You know what might surprise me most about working in a sleazy gay dive bar in a scummy part of San Francisco one day a week?

It's not the hustlers, the druggies, the perverts, the cell-phone naked photos, the crazy homeless people taking a swing at me, the police ignoring my 911 calls, the secretly-rich-guys (it's not hard to guess how some of these people spend all day, every day in the bars), the drag queens, the trannies, the bewildered European tourists, the management asking about my cock size, the straight-but-then-they-get-drunk-and-let-some-dude-blow-'em crack fiend bartenders (and other, similar victims), my co-workers going nuts and stealing bottles of liquor and tazering the clientele, the deaf guy singing karaoke, or the fact that I seem to somehow fit in...

...it's the amazing frequency with which someone will go to the jukebox and put on "What If God Was One Of Us".

I mean, who knew?

*****

That's the cutest thing I've ever seen, Mark.

*****

So, Zilla asked if I picked up Last Planet Standing #1, and in a week where I was really only getting two other floppies (She-Hulk and Fables), I didn't really have an excuse not to.

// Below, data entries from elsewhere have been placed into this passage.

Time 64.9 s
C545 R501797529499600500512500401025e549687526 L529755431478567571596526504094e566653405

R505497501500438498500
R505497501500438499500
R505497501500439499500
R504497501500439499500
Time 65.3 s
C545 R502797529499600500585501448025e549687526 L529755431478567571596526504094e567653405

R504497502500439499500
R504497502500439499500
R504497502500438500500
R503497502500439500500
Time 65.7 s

What was I looking for? Well, I knew it was about Galactus and some kind of universe-threatening peril and is written by Tom DeFalco. So, basically, I was hoping to get some jam-packed insane super-heroes-in-space adventure with everything and the kitchen sink thrown into the plot, a la all my favorite old Fantastic Four stories from the 80's.

What did I get?



Exactly what I wanted.

You remember when Marvel's big event comics weren't about changing the entire landscape of their publishing plan as much as they were about having a bunch of REALLY BIG SHIT happen?

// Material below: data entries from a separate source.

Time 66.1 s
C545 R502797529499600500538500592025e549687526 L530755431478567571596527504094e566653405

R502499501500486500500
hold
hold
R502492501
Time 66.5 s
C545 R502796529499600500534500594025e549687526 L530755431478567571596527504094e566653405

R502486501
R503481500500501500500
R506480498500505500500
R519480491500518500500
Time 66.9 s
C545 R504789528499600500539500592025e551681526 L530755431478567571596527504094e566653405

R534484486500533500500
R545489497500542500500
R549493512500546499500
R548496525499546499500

In 22 short pages here, we get an entire universe destroyed (possibly killing Reed and Sue Richards, who were "on vacation" there), a new herald of Galactus (Dominas, who whups ass on Gladiator), a re-imagined Fantastic Five (though there are seven of them, including a grown-up Franklin Richards, Lyja the Skrull, and Kristoff von Doom), a humiliated third-string line-up of the Avengers with a rough luck past ("We lost Captain America... allowed the Hulk to demolish half the city...), the complete annihilation of the Shi'ar homeworld, Spider-Girl's re-recruitment into the Avengers just as she's beginning to doubt herself and grow tired of the ennui of fighting a bunch of hoodlums and losers, and Galactus apparently having discovered a way to "finally evolve to the next level" that involves Thor's homeworld of Asgard!

There's obviously a bit of a What If? / Elseworlds thing going on here, but it's not expressly acknowledged anywhere on the book, which makes me wonder if this is the kind of thing that, like 1601, will turn out to have existed in the same comic book universe as the "real" Marvel. The possibility certainly exists within the frame of this storyline, and that just opens the door to more fun.

It's not gonna be everybody's cup of tea, 'cause it is by definition a little hokey, but I had a lot of fun reading this. A lot more fun than I had reading Infinite Crisis or any of Marvel's recent event comics. So I'm throwing the big thumbs up, and the hell with the consequences to my reputation.

*****

The Dark Horse solicits are up, and I just wanna give the shout-out one more time to my boys Arvid Nelson and especially Juan Ferreyra for landing Rex Mundi in such a sweet spot. I mean, damn - they even got J.H. Williams III to do their first cover!



That's some hot shit. First, the series gets a blood transfusion in the form of rapidly-becoming-one-of-the-very-best artist Juan "Small Gods" Ferrayra, and now they can just sit back, let Dark Horse handle everything, and just write and draw the shit out of their comic. Let the good times roll.